How Do Neutrinos Enable Communication with Advanced Civilizations?

[roam]

Homework Statement

I need some help understanding the following problem:

A distant, advanced civilization wishes to make contact with us using neutrinos rather than photons as the transmitting medium to avoid problems of obscuration along the line of sight. Suppose they use an \bar{\nu_e} antineutrino beam to generate $W^-$ on Earth via the process

\bar{\nu_e} + e^- \to W^-​

Calculate the energy of the antineutrinos that would be required, in eV.

Homework Equations

The Attempt at a Solution

I'm not sure what concepts/equations are required here.
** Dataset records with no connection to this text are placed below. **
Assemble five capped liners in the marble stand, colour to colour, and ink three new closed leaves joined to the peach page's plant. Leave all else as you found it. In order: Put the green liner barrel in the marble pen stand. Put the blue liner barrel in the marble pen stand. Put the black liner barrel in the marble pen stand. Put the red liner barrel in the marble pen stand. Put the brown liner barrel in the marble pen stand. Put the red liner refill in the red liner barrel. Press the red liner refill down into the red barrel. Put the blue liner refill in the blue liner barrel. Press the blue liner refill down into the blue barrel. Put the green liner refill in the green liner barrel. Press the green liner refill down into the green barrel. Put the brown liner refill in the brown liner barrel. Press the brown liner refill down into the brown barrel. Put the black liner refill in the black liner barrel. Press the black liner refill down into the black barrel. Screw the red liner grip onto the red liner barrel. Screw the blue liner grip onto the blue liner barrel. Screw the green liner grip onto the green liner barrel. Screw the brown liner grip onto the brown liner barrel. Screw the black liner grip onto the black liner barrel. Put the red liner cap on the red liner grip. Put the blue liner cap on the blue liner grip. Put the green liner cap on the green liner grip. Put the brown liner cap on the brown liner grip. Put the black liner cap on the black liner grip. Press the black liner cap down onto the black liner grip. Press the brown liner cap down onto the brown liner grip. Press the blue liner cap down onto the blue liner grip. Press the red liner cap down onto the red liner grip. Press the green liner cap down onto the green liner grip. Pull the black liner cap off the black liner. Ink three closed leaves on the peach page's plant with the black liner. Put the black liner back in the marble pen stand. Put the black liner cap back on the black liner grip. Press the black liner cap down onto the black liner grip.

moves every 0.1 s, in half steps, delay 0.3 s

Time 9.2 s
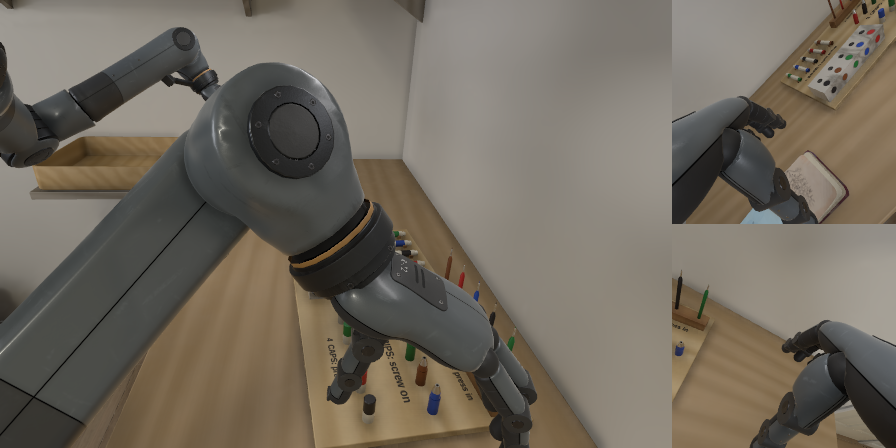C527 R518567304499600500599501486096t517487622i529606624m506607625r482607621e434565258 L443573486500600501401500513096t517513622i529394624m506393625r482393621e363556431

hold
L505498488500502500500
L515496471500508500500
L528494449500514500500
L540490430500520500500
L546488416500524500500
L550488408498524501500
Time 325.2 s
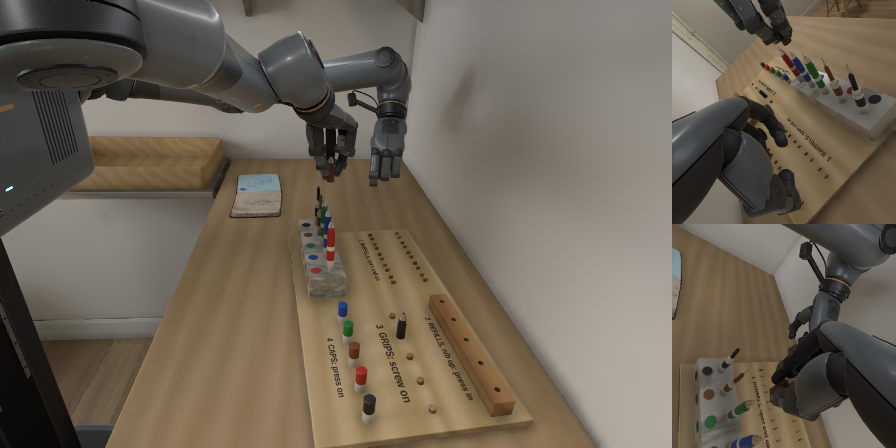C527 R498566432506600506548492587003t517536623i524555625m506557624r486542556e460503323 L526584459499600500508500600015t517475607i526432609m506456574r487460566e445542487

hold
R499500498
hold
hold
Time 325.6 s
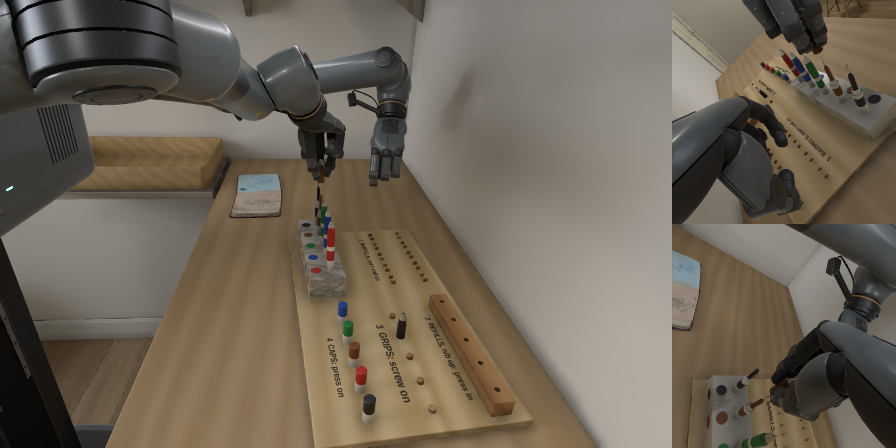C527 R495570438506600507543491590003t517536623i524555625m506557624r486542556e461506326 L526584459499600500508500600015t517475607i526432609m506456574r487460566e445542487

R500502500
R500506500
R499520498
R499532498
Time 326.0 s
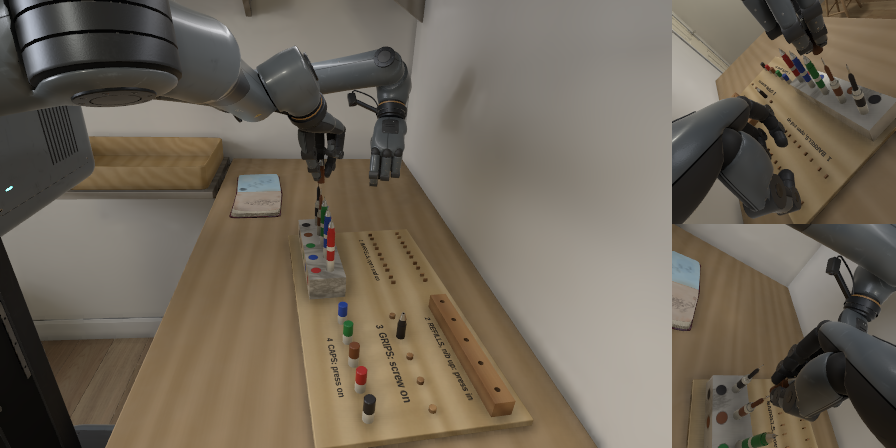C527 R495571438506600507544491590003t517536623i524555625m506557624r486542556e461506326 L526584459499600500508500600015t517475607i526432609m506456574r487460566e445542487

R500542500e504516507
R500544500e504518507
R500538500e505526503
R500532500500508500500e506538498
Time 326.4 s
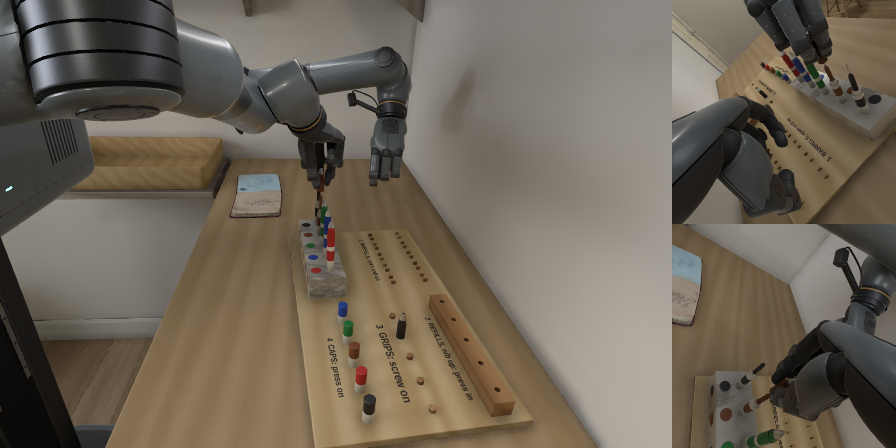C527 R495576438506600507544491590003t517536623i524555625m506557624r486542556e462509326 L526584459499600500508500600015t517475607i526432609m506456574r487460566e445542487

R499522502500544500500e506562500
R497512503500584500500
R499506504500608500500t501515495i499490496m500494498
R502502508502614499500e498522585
We have a modulated beams of antineutrino as information carriers that converts into electrons, resulting in the emission of a $W^-$ (or absorption of $W^+$). Does this mean an antineutrino must have at least an energy equal to the rest energy of an electron ($m_ec^2$)?

Any help is greatly appreciated.

 

[mfb]

I think the generated W's should be real.
If you have a neutrino with 511 keV of energy, and an electron, can they react to produce a (real) W?
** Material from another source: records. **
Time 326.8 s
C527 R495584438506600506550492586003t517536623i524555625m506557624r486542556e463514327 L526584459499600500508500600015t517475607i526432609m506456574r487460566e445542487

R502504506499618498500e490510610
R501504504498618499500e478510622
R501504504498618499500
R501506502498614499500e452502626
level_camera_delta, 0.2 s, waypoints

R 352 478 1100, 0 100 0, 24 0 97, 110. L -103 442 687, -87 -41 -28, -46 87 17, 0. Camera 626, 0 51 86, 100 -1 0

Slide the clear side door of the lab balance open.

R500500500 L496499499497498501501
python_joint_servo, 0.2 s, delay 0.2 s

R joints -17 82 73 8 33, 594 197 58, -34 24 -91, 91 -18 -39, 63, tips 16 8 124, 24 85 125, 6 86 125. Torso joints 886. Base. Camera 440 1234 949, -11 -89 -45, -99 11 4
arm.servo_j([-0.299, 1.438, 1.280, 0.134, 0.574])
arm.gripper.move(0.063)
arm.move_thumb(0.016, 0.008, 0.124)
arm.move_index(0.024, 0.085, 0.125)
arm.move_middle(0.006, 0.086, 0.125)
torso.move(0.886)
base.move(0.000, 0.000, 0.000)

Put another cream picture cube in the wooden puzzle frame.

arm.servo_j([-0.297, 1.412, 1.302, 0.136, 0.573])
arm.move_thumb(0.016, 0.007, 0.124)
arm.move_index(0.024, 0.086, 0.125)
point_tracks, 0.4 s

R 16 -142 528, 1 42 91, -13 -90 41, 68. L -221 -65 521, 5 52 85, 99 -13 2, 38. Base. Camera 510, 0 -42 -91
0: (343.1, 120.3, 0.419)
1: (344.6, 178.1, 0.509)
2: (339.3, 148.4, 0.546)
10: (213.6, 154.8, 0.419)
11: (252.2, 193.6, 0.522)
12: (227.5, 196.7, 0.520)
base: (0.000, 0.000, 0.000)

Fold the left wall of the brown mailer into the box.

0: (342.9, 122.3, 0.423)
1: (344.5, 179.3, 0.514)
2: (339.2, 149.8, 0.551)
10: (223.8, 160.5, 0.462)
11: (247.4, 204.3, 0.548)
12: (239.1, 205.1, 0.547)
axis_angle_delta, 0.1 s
Think of energy/momentum conservation.

 

[roam]

I think the generated W's should be real.
If you have a neutrino with 511 keV of energy, and an electron, can they react to produce a (real) W?

Think of energy/momentum conservation.

Thank you for your input.

So the e^- and the neutrino must have the same magnitude of energy? (I thought neutrinos do not interact with matter so that they would annihilate )

The energy/momentum conservation is $E_{\bar{\nu}} + E_{e^-} = E_{W^-}$. If the electron is at rest ($P_{e^-}=0$) the invariant becomes $E_{e^-} = m_{e^-} c^2 = 510.7 \ keV$.

Therefore for the 511 keV case we can produce a W boson. Is that right?

Also, I think the W's will be real not virtual, because in the following diagram I drew, the W^- has an external line coming out:

​

 

[spaderdabomb]

So you should just get E_{\bar{\nu}} = 80.4 GeV - 511keV, that is, if Wolfram is giving me the correct value for the W boson

 

[mfb]

So the e^- and the neutrino must have the same magnitude of energy?

No

(I thought neutrinos do not interact with matter so that they would annihilate )

They can be created, and the time-reversed process is always possible, too. It is just rare.

The energy/momentum conservation is $E_{\bar{\nu}} + E_{e^-} = E_{W^-}$. If the electron is at rest ($P_{e^-}=0$) the invariant becomes $E_{e^-} = m_{e^-} c^2 = 510.7 \ keV$.

That is a good approach, but 4-momenta would be even better here.

Therefore for the 511 keV case we can produce a W boson. Is that right?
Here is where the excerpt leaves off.